Monday, March 10, 2008

Levels of Semantic Information, Boundaries & Interaction

There are far too many collisions occurring on the information superhighway; information and data colliding, combining, losing identity and integrity. The traffic outlook today is grim. There is no effective traffic control or organization mechanism; routers and packet data flow are different than information flow control. Several years ago, the concept of the Semantic web was introduced by the founders of what we consider to be the Internet. It was understood back then that the torrent of information being made available online would soon become unmanageable unless some context was provided.

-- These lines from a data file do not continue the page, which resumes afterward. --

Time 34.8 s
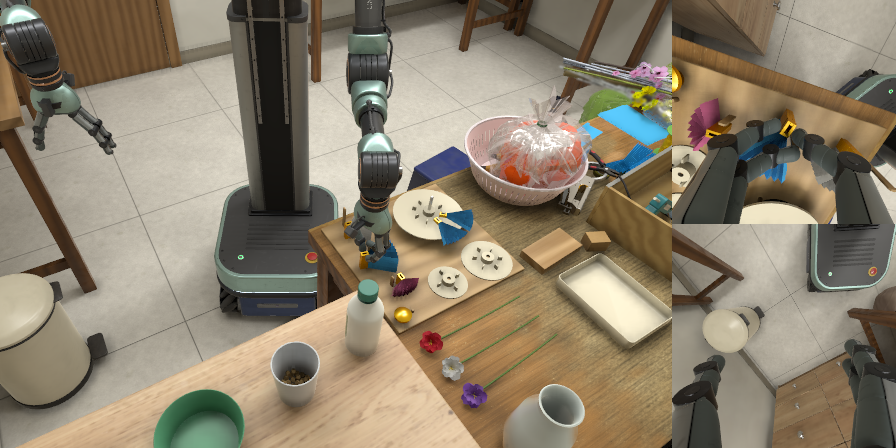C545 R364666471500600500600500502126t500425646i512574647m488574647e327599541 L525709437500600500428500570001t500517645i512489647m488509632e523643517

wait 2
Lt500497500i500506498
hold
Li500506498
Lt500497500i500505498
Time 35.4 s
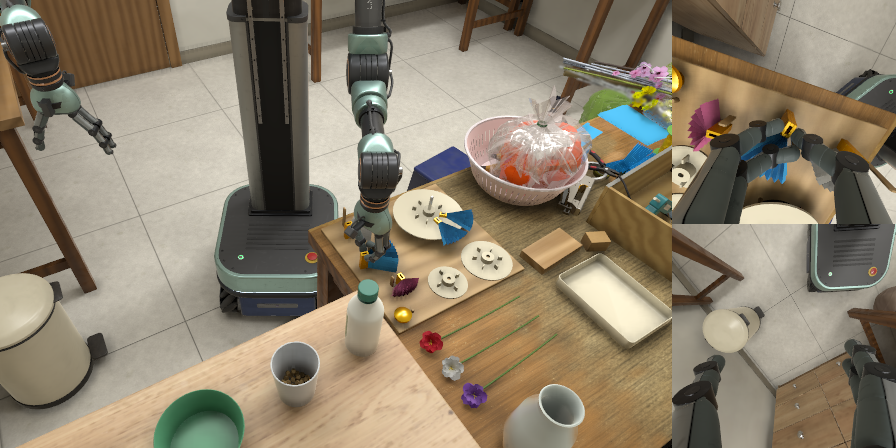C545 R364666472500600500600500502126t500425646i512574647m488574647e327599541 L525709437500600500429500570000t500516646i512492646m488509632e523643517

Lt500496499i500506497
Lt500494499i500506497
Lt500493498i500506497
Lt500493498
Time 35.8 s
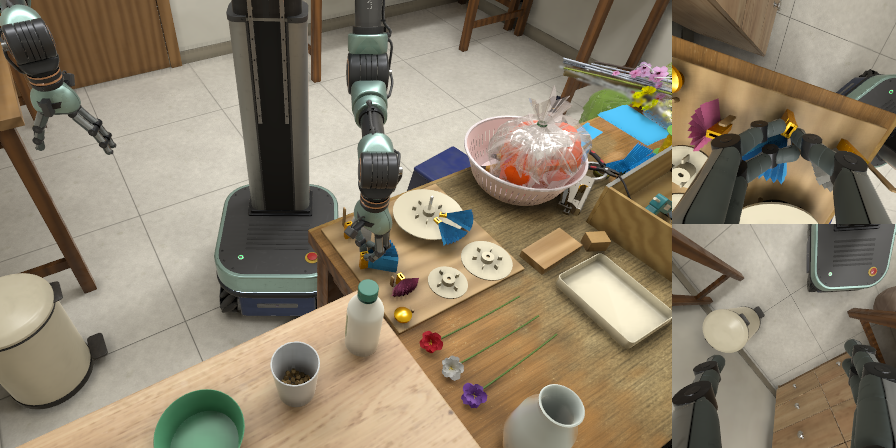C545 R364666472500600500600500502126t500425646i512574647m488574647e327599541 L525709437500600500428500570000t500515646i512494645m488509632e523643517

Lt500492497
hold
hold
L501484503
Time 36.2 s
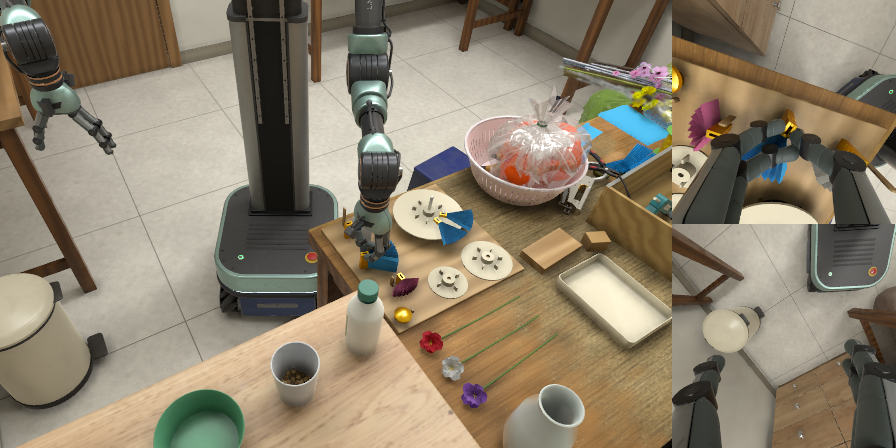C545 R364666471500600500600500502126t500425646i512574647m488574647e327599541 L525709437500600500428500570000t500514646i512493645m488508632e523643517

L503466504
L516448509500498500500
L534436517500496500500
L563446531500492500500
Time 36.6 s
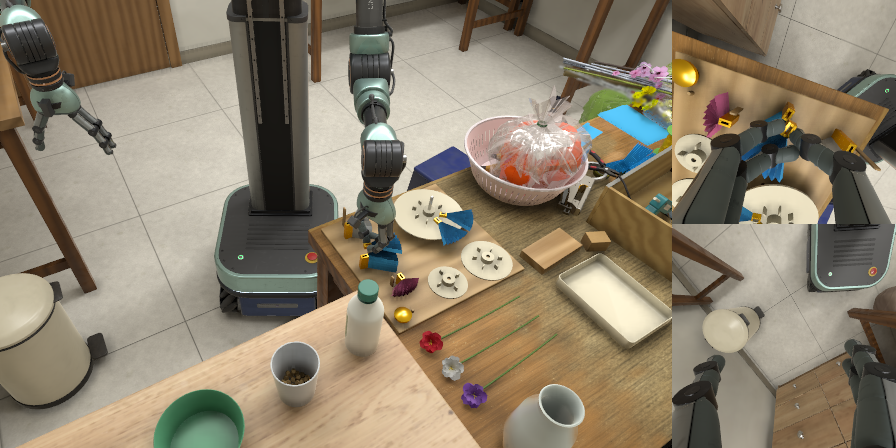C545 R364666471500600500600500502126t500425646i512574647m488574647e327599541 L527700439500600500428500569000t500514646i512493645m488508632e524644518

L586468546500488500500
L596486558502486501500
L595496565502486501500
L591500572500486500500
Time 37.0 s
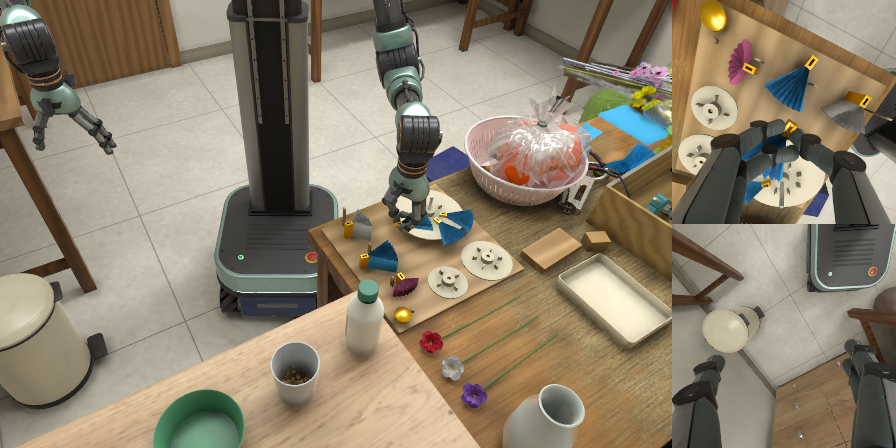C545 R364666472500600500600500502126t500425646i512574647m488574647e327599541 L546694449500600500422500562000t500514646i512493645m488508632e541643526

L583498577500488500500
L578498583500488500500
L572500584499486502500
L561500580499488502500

Context is shared meaning, in order words, Semantics. A lot of work has gone into developing semantic standards that enhance the ability to add meaning to resources available on the web or across any complex environment; examples include XML-based standards such as OWL and RDF. That begins to cover the realm of unstructured data or information, allowing us to build shared ontologies at multiples levels. In the realm of structured data, there is a proliferation metadata mechanisms already in place, some of those are capable of interfacing with semantic resource standards, others aren’t.

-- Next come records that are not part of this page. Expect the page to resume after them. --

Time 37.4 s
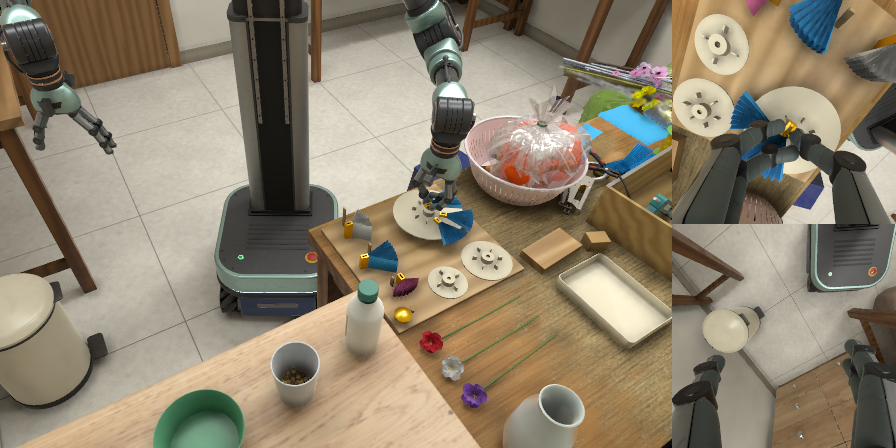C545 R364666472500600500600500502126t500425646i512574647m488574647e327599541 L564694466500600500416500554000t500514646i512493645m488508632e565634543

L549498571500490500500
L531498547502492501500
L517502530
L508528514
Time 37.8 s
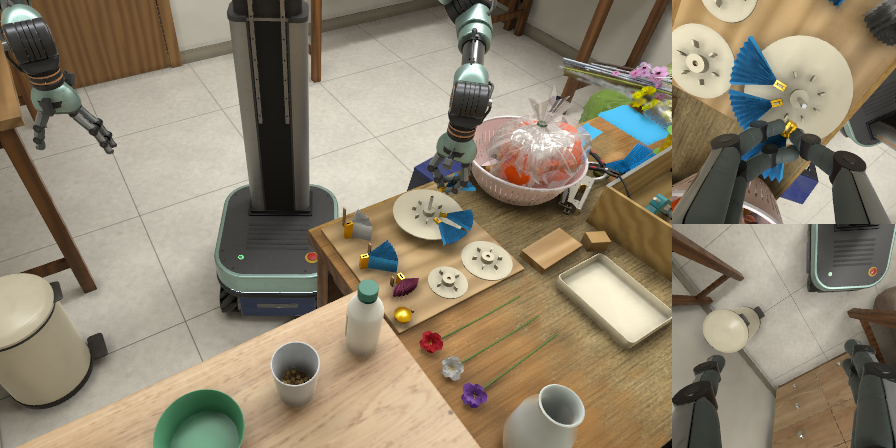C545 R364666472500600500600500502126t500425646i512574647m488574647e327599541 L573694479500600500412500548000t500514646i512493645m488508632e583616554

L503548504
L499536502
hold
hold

What does not yet exist are sets of community-developed, shared information and the ability to define interactions between resources within and across their boundaries under a variety of conditions. Any realistic adoption of this type of framework would necessarily include the ability to define overlapping Boundaries or Dynamic Sets based on real-time discovery or idiosyncratic needs. The key is making sure that one understands which Sets are more or less permanent (and this notion is subject to community consensus) and which ones are created for semantic mining (the near-term exploitation of resources within the dynamic set). This process is something that cannot and should not be managed by any one technology or software product – it does however require a shared capability. That capability involves the ability to define Formal and Dynamic Sets of meaning. Sets contain Semantic Information such as Ontologies, Taxonomies and Vocabularies.